De eerste alinea van paragraaf 3.2 wordt als volgt gewijzigd: 3.2
Het betaalverbod en het begrip arbeidsbemiddeling in relatie tot elektronische
dienstverlening. In het kader van de consultatie met sociale partners is aan
de orde geweest of het betaalverbod of het begrip arbeidsbemiddeling aanpassing
behoeft in relatie tot elektronische dienstverlening.
Met name is van belang hoe het in rekening brengen van kosten beoordeeld
moet worden gelet op enerzijds het betaalverbod bij arbeidsbemiddeling en
anderzijds gelet op het feit, dat het openbaar maken van gegevens over vacatures
en werkzoekenden via de media volgens de Waadi geen arbeidsbemiddeling is.
De laatste alinea van paragraaf 3.2 wordt als volgt gewijzigd:
Op basis van bovenstaande uiteenzetting komt het kabinet tot de conclusie
dat er op dit moment geen aanleiding is om nadere maatregelen te treffen of
de definitie van arbeidsbemiddeling te wijzigen. Het is wel belangrijk de
ontwikkelingen met betrekking tot de electronische dienstverlening goed te
volgen.
De tweede zin van Ad a. van paragraaf 5 wordt als volgt gewijzigd:
Gezien het geringe aantal signalen van het Centraal Bestuur Arbeidsvoorziening
(thans de CWI) en derden heeft dit geleid tot realtief weinig onderzoeken
door de Arbeidsinspectie (AI) heeft de regels voor arbeidsbemiddeling door
impresario's tot nu toe dan ook alleen reactief gehandhaafd.
In de eerste alinea van paragraaf 7 zijn achter de tweede zin de
woorden: en op de arbeidsallocatie gevoegd.
De laatste alinea van paragraaf 7 is als volgt gewijzigd:
Daarnaast zal er een administratieve lastenverlichting optreden bij de
aanvragers van een vergunning. Op advies van het Adviescollege toetsing administratieve
lasten is een schatting gemaakt van de omvang van dit effect. In de jaren
1998, 1999 en 2000 zijn er gemiddeld 318 vergunningen aangevraagd. Het aanvragen
van een vergunning bestaat uit het invullen van een aanvraagformulier, een
(kopie van een) recent uittreksel uit het Handelsregister en (in het geval
van de Kas-sector) modellen van af te sluiten bemiddelingscontracten. Dit
kost de aanvrager gemiddeld naar schatting circa anderhalf uur werk. Bij een
uurloon van € 68,– wordt er dus jaarlijks (318 x 1,5 x € 68)

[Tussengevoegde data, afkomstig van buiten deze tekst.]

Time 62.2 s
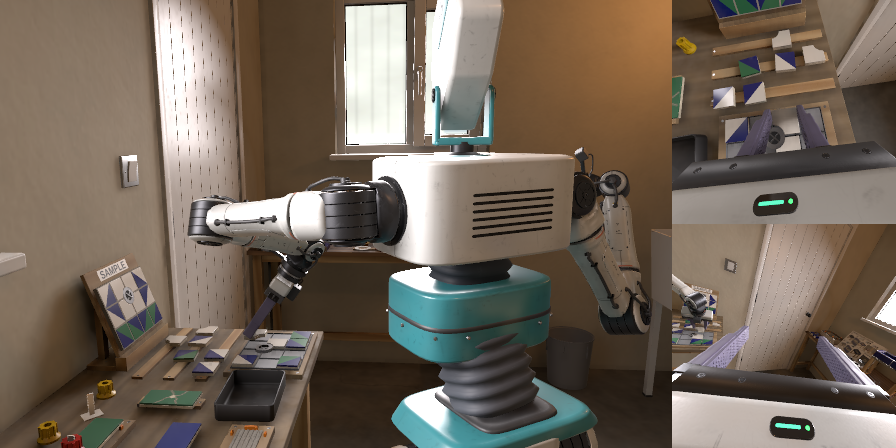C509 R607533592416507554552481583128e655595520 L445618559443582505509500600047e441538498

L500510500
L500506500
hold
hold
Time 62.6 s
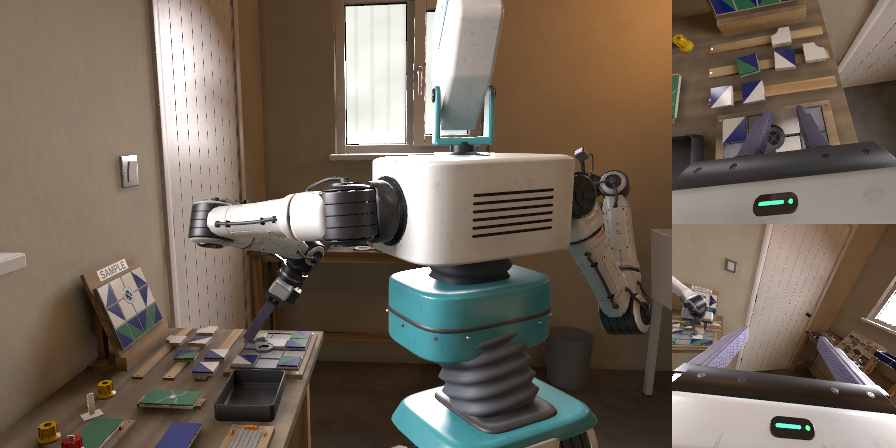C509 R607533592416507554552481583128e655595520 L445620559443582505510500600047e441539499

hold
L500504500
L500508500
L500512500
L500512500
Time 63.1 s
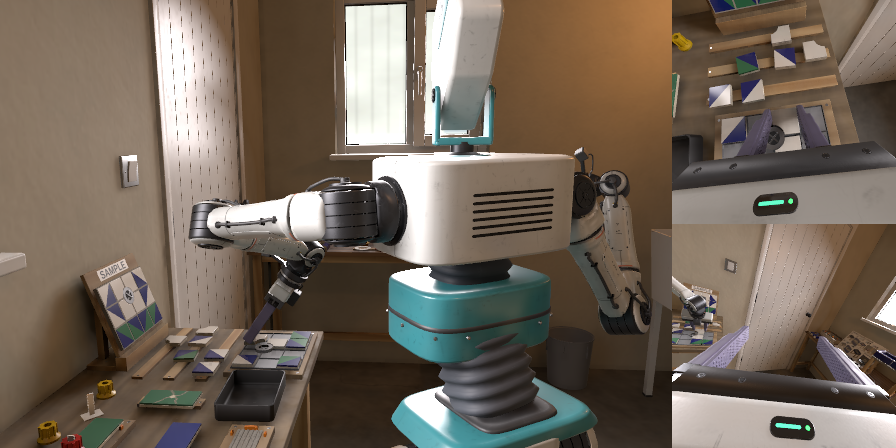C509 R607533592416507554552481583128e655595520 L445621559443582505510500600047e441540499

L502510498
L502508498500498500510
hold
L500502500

= € 32.436 minder aan administratieve lasten uitgegeven.
III. Artikelsgewijze toelichting
In de toelichting op artikel I, onderdeel C (onderdeel b oud) is achter
de derde zin van boven de volgende zin toegevoegd: Bij algemene maatregel
van bestuur kunnen in afwijking van het eerste lid regels gesteld worden met
betrekking tot bepaalde categorieën werkzoekenden of werkgevers. Deze
mogelijkheid is opgenomen om ten behoeve van toekomstige ontwikkelingen de
mogelijkheid te scheppen om met betrekking tot bepaalde categorieën werkzoekenden
of werkgevers af te wijken van het betaalverbod.